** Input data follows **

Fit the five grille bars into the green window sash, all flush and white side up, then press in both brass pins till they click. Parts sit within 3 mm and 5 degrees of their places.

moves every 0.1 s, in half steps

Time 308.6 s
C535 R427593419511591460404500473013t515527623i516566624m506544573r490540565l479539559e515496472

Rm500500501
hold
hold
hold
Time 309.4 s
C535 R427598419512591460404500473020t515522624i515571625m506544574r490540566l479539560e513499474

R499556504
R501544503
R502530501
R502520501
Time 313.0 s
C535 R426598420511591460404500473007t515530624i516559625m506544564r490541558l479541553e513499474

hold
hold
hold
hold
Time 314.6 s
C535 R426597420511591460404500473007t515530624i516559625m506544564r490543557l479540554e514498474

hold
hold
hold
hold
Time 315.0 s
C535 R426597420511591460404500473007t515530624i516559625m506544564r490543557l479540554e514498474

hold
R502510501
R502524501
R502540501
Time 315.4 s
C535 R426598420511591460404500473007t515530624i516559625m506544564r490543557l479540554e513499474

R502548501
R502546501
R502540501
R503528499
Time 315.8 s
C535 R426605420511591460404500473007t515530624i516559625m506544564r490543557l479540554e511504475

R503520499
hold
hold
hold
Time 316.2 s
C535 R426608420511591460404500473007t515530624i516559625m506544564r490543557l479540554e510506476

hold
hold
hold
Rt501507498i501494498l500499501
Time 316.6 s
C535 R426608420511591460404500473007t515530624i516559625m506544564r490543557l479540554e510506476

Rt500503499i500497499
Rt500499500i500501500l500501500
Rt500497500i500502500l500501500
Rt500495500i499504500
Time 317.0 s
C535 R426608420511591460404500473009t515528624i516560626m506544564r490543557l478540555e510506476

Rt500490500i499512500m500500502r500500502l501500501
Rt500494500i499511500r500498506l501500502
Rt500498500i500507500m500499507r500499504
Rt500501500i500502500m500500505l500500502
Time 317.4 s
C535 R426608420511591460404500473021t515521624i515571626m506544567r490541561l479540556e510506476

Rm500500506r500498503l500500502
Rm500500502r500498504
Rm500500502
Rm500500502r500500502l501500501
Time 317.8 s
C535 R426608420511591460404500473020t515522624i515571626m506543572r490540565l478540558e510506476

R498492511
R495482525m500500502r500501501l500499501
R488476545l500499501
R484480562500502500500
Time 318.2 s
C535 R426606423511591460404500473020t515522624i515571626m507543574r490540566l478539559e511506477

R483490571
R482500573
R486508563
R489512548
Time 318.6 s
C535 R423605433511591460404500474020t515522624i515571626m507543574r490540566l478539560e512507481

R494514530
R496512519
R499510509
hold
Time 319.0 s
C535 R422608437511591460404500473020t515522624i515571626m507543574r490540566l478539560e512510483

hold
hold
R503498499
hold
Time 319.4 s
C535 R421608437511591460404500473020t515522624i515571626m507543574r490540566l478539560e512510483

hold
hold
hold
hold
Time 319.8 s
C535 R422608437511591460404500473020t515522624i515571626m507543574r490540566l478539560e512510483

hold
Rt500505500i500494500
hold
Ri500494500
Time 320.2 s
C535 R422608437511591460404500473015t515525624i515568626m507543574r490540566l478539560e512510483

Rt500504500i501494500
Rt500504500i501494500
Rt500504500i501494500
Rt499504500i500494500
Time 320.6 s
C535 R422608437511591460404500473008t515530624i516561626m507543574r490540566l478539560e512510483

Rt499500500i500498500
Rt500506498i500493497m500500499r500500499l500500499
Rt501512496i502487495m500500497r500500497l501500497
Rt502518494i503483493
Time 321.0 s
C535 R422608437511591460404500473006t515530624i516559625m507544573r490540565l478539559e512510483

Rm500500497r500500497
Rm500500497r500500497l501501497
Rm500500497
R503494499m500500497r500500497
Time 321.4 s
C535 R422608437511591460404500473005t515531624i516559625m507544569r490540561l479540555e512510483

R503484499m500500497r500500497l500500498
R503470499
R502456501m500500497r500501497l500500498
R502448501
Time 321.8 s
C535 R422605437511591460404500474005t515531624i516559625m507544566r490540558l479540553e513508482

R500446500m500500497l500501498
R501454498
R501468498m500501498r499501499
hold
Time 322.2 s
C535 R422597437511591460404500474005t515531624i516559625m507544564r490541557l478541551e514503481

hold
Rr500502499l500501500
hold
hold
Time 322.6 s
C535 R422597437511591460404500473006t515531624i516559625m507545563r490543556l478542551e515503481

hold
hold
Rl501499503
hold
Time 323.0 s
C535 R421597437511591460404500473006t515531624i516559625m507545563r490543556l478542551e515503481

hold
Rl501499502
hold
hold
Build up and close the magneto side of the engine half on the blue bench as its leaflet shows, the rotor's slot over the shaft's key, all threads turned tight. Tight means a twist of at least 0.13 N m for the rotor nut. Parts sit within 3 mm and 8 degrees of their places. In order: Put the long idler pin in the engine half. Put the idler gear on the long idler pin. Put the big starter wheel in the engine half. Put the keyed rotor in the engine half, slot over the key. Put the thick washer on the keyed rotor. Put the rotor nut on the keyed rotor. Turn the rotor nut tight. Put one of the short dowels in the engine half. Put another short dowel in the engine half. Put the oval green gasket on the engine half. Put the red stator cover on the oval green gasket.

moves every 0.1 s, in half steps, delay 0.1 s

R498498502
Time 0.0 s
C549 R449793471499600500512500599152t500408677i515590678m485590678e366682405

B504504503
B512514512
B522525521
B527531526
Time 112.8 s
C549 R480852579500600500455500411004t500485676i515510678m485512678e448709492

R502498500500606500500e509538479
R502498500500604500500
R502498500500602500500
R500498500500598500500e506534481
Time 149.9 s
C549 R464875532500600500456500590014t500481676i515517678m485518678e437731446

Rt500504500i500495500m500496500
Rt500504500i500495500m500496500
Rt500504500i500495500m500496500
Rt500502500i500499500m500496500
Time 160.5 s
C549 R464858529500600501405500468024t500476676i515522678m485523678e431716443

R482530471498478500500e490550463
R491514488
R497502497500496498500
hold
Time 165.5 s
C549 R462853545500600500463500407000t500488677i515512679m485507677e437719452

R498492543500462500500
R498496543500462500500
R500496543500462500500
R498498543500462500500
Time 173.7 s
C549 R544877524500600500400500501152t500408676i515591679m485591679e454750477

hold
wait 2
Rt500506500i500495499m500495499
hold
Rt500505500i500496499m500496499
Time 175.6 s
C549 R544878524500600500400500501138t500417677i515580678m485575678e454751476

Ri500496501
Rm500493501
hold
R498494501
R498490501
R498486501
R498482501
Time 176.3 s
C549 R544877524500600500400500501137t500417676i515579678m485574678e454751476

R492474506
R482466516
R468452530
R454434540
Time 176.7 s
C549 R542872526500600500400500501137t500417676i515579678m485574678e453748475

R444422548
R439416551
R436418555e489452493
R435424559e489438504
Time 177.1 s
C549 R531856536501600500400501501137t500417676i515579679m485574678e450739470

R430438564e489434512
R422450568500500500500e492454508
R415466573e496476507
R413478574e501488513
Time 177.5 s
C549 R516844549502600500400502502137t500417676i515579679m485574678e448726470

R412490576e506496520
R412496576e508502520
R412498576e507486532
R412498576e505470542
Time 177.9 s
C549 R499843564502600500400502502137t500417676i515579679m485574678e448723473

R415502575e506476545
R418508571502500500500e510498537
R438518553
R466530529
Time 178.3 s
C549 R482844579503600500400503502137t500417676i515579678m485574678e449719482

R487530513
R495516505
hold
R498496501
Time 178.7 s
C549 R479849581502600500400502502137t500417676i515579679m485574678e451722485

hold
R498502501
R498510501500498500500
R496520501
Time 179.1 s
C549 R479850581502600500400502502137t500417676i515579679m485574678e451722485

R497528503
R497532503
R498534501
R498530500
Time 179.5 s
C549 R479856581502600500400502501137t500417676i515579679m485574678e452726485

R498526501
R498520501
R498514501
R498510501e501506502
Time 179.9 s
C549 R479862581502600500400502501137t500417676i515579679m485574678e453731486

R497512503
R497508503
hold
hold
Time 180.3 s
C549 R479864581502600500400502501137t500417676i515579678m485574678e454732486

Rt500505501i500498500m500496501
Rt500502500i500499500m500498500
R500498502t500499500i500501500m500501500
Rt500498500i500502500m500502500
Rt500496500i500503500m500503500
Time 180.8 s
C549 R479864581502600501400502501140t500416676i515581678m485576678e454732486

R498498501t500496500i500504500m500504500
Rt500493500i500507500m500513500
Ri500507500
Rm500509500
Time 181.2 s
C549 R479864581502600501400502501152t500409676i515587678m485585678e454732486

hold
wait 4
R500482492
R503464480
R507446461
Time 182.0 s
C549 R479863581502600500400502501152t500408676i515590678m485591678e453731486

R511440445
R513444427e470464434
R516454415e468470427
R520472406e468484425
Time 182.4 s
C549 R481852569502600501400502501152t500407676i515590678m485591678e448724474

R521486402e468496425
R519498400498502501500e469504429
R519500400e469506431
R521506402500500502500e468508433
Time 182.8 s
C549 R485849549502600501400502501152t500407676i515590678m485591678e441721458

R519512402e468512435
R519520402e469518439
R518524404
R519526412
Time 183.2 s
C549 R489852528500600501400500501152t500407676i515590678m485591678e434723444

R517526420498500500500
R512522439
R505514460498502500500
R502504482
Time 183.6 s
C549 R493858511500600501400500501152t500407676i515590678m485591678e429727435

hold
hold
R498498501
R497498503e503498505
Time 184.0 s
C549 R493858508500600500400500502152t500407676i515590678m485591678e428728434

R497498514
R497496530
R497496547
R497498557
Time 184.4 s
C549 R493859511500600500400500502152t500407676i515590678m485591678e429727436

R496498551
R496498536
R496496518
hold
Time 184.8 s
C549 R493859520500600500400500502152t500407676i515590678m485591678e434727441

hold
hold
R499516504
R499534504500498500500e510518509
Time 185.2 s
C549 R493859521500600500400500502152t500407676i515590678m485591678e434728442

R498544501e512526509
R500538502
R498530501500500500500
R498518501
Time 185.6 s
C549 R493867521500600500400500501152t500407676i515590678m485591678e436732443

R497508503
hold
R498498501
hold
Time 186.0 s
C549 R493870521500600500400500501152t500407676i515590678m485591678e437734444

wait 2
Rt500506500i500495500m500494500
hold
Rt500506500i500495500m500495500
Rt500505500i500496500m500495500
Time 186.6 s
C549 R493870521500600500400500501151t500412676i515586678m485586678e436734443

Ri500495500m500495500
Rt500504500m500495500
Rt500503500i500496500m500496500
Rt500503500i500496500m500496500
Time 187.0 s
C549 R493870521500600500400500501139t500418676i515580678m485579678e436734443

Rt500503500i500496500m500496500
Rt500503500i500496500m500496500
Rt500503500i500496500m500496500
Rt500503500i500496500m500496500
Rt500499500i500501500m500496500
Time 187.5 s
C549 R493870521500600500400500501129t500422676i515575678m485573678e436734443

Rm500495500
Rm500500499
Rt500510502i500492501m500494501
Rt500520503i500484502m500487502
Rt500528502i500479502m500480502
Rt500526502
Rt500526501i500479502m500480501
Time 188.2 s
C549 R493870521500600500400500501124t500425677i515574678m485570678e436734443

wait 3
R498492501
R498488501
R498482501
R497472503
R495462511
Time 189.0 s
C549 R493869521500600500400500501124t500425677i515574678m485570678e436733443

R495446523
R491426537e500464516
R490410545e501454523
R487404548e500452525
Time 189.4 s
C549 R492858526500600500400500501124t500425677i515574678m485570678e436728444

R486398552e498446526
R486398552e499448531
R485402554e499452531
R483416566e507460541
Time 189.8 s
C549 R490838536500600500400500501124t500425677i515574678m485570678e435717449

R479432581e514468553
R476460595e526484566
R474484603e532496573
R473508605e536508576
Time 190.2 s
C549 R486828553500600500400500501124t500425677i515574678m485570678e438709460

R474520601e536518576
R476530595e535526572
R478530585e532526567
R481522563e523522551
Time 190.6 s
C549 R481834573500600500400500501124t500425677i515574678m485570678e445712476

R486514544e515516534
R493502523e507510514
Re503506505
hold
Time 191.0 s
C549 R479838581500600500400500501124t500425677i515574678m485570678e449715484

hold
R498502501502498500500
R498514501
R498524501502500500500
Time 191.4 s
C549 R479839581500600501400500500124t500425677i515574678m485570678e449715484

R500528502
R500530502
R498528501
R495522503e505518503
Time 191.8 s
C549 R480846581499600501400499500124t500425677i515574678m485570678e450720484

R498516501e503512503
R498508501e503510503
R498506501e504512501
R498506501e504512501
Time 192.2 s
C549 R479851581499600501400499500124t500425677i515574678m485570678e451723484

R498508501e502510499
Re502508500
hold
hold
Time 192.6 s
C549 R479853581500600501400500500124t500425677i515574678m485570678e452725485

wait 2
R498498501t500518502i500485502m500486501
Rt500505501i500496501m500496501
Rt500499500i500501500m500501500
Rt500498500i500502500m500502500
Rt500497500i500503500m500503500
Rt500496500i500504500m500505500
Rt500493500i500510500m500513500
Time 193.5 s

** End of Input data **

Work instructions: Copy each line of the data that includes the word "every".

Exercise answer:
moves every 0.1 s, in half steps
moves every 0.1 s, in half steps, delay 0.1 s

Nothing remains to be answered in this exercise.